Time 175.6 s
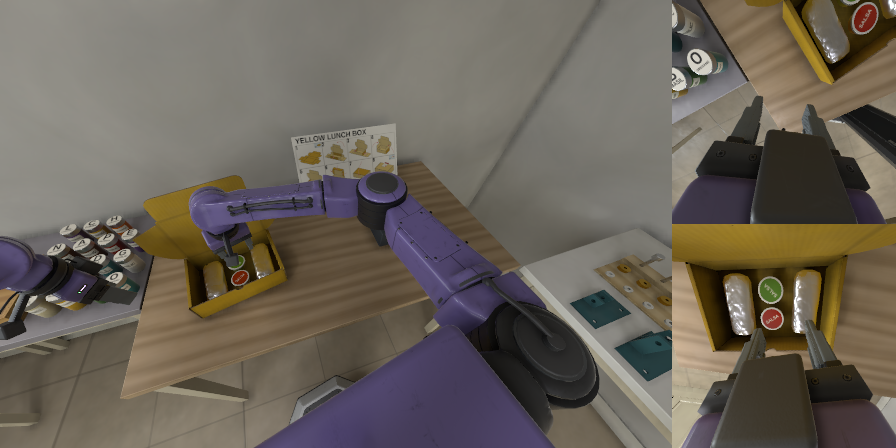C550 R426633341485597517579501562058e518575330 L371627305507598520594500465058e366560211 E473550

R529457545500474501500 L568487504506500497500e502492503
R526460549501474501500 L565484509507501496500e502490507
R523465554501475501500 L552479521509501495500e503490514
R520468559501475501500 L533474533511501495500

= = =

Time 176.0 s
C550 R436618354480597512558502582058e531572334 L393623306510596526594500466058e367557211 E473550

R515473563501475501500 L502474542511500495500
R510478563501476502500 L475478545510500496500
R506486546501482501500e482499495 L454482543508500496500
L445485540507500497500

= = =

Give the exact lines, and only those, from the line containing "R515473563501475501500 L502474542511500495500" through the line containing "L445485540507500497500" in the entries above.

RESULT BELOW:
R515473563501475501500 L502474542511500495500
R510478563501476502500 L475478545510500496500
R506486546501482501500e482499495 L454482543508500496500
L445485540507500497500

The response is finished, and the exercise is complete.